Summary
Updated analysis of D4D ↔ FAIRSCAPE alignment based on the current state of the repository with FAIRSCAPE Pydantic models integration, SKOS semantic alignment, and updated slot URI coverage.
This updates and extends the analysis from issue #130 with significant new developments.
Major Updates Since Issue #130
1. FAIRSCAPE Pydantic Models Integration ✅
Status: Fully integrated as git submodule
Location: fairscape_models/ (from https://github.com/fairscape/fairscape_models)
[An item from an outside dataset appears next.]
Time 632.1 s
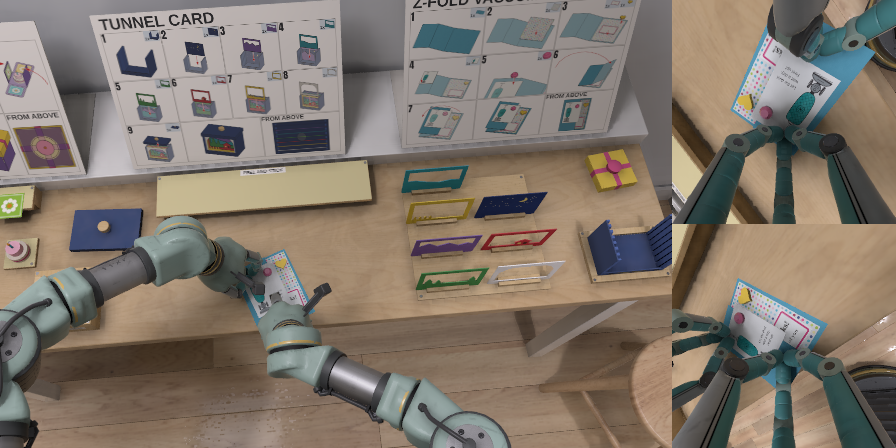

Converter Implementation: src/fairscape_integration/d4d_to_fairscape.py
- Converts D4D YAML → FAIRSCAPE RO-Crate with Pydantic validation
- Tested and working (VOICE D4D → FAIRSCAPE RO-Crate validated ✓)
- Returns
(ROCrateV1_2, validation_result) tuple
Available Models:
ROCrateV1_2 - Top-level RO-Crate container
ROCrateMetadataElem - Root dataset entity
ROCrateMetadataFileElem - Metadata descriptor
Dataset, Software, Computation, Annotation, Experiment - Entity types
IdentifierValue, PropertyValue - Supporting types
Key Benefit: Runtime validation and type safety for RO-Crate generation
2. SKOS Semantic Alignment ✅
File: src/data_sheets_schema/alignment/d4d_rocrate_skos_alignment.ttl
Total Mappings: 88 D4D properties mapped to RO-Crate/FAIRSCAPE
Mapping Quality:
skos:exactMatch: 52 (59.1%) - Direct 1:1 mappings
skos:closeMatch: 20 (22.7%) - Semantic equivalence with transformation
skos:relatedMatch: 10 (11.4%) - Related concepts, complex mapping
skos:narrowMatch: 5 (5.7%) - D4D term narrower than RO-Crate
skos:broadMatch: 1 (1.1%) - D4D term broader than RO-Crate
Target Vocabularies:
- schema.org: ~43 property mappings
- RAI (Responsible AI): ~30 property mappings
- EVI (FAIRSCAPE Evidence): ~9 property mappings
- D4D-specific: ~23 property mappings
Example Mappings:
# Exact matches
d4d:title skos:exactMatch schema:name .
d4d:description skos:exactMatch schema:description .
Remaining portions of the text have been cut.